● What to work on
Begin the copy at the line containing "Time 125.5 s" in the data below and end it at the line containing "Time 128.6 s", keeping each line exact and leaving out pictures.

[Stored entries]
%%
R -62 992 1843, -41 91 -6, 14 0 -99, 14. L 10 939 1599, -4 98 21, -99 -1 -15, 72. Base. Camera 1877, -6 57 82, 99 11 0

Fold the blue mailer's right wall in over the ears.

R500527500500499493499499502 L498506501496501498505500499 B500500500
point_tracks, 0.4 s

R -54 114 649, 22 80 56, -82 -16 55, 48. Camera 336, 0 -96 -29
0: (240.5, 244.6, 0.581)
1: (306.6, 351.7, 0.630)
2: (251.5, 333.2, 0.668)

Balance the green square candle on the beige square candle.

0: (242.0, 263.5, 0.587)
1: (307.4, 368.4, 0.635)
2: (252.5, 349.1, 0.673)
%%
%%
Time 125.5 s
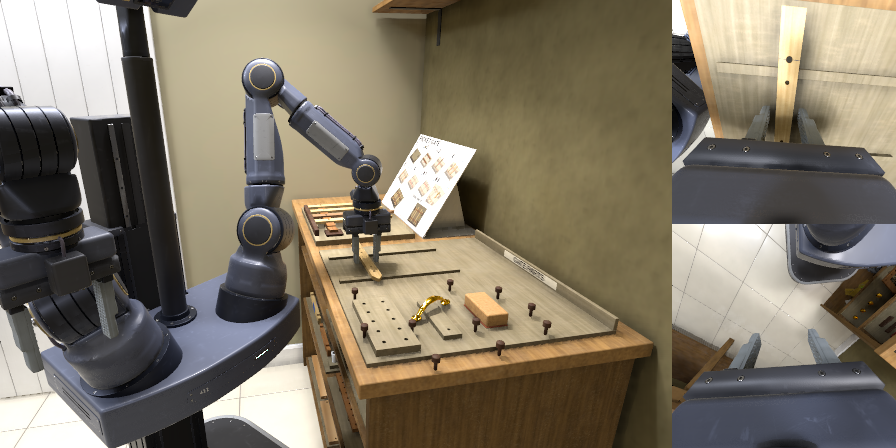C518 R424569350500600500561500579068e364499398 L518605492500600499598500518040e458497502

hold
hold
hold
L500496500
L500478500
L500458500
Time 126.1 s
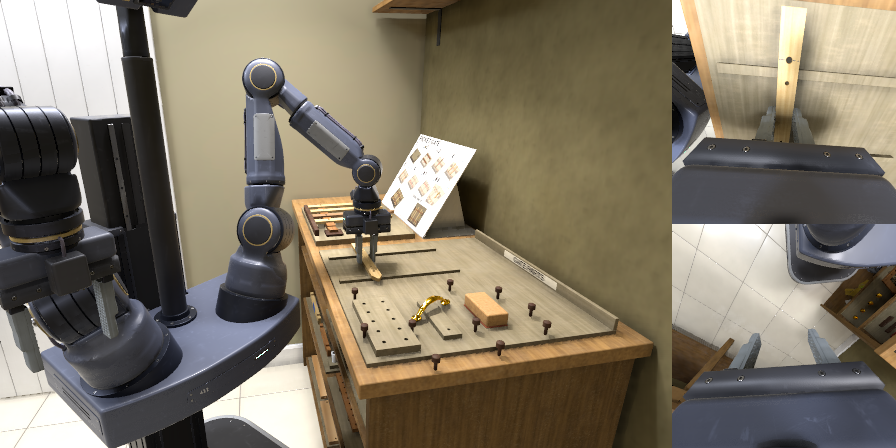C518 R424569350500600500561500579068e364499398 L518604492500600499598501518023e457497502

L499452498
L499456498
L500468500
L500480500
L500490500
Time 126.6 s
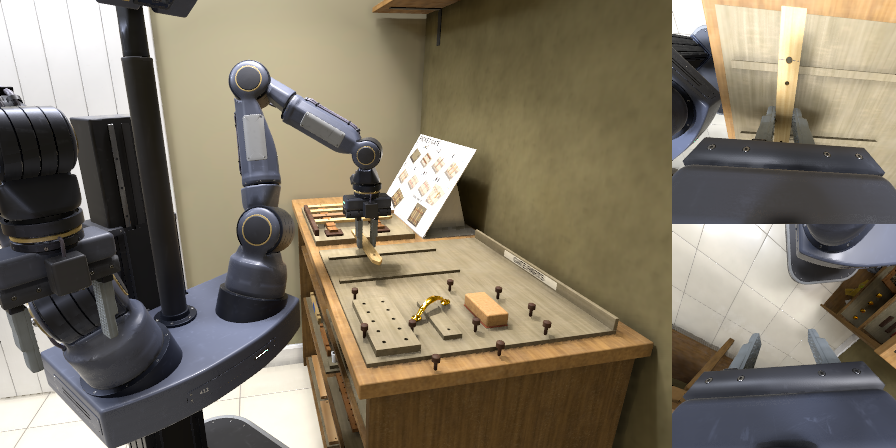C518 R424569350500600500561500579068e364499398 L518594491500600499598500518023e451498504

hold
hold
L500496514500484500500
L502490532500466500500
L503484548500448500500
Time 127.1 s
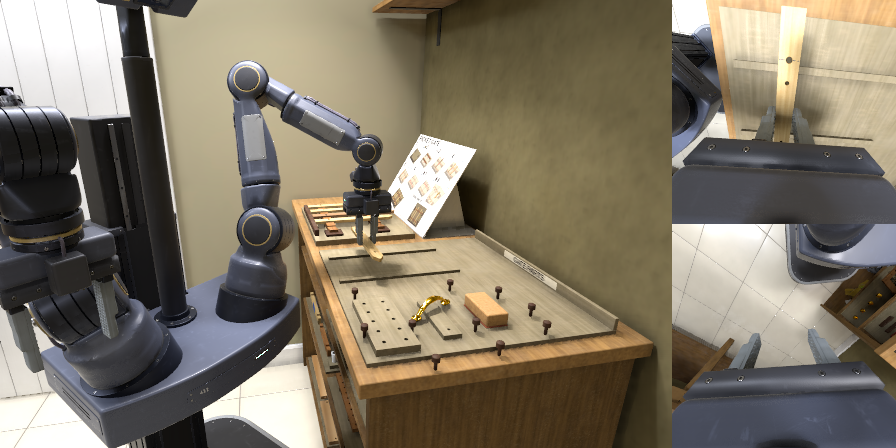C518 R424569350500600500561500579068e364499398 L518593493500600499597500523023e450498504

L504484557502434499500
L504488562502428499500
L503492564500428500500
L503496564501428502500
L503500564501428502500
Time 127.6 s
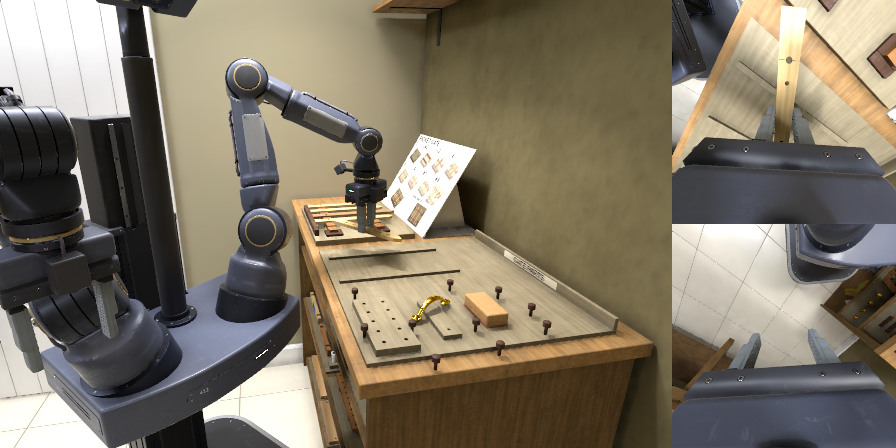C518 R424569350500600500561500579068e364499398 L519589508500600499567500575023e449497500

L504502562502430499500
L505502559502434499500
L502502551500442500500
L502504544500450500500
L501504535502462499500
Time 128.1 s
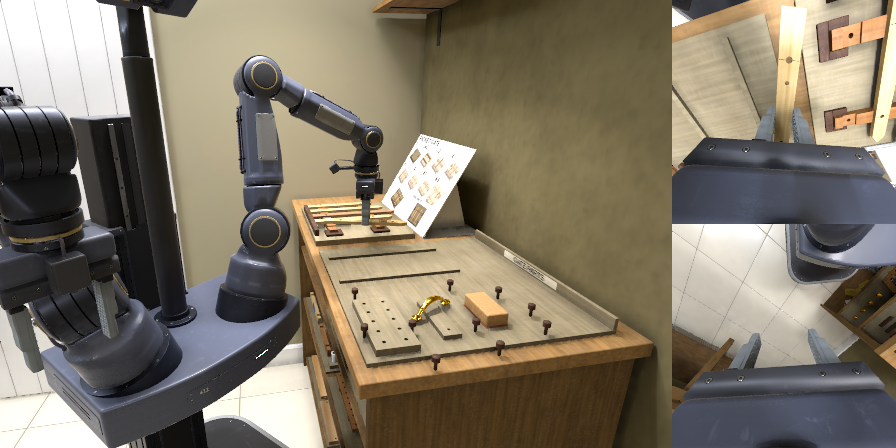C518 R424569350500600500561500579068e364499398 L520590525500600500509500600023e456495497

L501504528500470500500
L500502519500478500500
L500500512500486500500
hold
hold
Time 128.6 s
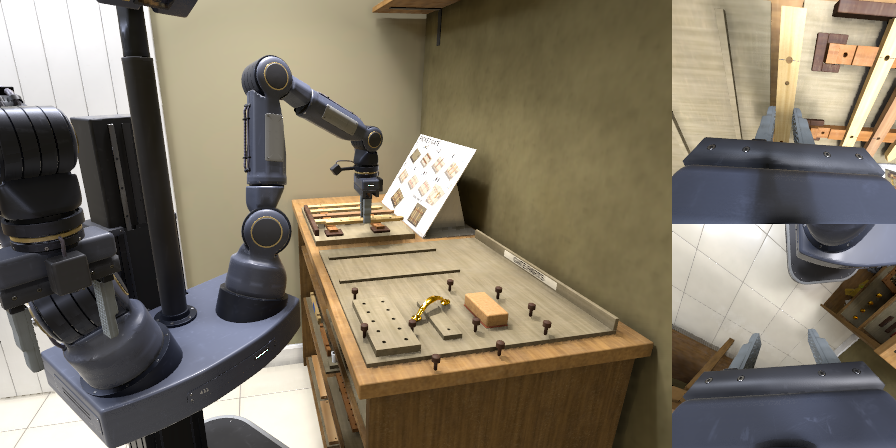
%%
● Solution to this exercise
Time 125.5 s
C518 R424569350500600500561500579068e364499398 L518605492500600499598500518040e458497502

hold
hold
hold
L500496500
L500478500
L500458500
Time 126.1 s
C518 R424569350500600500561500579068e364499398 L518604492500600499598501518023e457497502

L499452498
L499456498
L500468500
L500480500
L500490500
Time 126.6 s
C518 R424569350500600500561500579068e364499398 L518594491500600499598500518023e451498504

hold
hold
L500496514500484500500
L502490532500466500500
L503484548500448500500
Time 127.1 s
C518 R424569350500600500561500579068e364499398 L518593493500600499597500523023e450498504

L504484557502434499500
L504488562502428499500
L503492564500428500500
L503496564501428502500
L503500564501428502500
Time 127.6 s
C518 R424569350500600500561500579068e364499398 L519589508500600499567500575023e449497500

L504502562502430499500
L505502559502434499500
L502502551500442500500
L502504544500450500500
L501504535502462499500
Time 128.1 s
C518 R424569350500600500561500579068e364499398 L520590525500600500509500600023e456495497

L501504528500470500500
L500502519500478500500
L500500512500486500500
hold
hold
Time 128.6 s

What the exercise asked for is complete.